张盛,多少年没有见过了,但是,他直觉,张虎在首钢工作,张盛肯定也在这一带活动。

“张福妞前阵子给我寄过一张明信片,上面写的就是这个地址,来,咱们看看这是个干啥的地方。”小帅跳下了自行车说。

“音乐茶座,这地儿听起来挺文艺的。”超生说。

这都夜里11点了,别的地儿肯定没人了,但是,音乐茶座门口拴着一此劣质的,红色的线,上面写着:友谊第一,禁止男女搂抱几个大字,里面咚次嗒次的,一阵又一阵,全是吵闹的音乐声。

音乐茶座那几个带电的字,一直在有规律的,咝啦啦的闪着。

“这叫舞厅,12点以前不准搂抱,但过了12点,灯一关……”小帅话说到一半,突然觉得,妹妹可能不懂这个,算了,不说了。

“这就是张盛开的?”超生还是有点儿摸不着头脑。

其实吧,小帅也挺懵的,真是奇怪,舞厅啊,最乱的地方,来的都是流氓混混,而邪教呢,去的则一般都是老实巴交,特别容易被人盅惑的人,这两个地方,咋能混为一谈?

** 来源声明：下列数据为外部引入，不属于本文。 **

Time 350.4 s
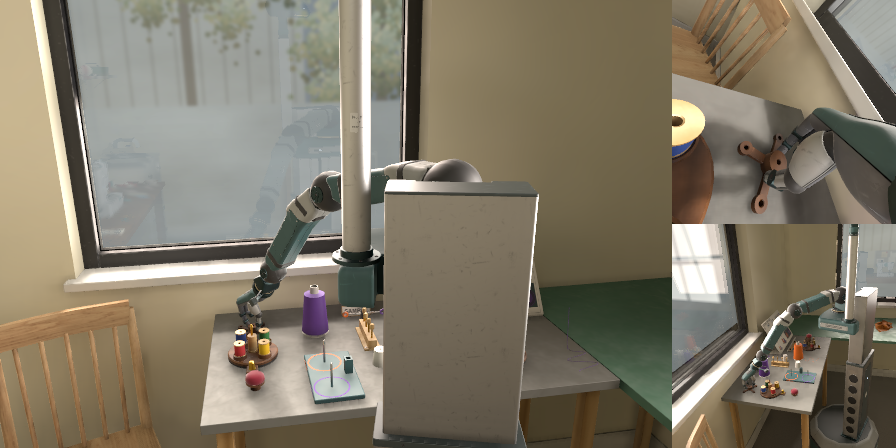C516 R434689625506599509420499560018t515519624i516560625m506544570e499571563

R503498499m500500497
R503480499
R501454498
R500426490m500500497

不过,俩孩子正在舞厅外面一筹莫展着呢,就看见舞厅里出来几个大男孩,其中一个,俩人看着还是认识的:张福运。

而另一个男孩子,身高大概一米七,矮,精瘦,腰有点躬,但走路特别快:“福运,把这王八蛋的胳膊给我拧紧。”

福运手里拎着个女同志,看起来年龄也不大,给张福运拽着头发,正在哭,不停的哭,而且看样子还想跑。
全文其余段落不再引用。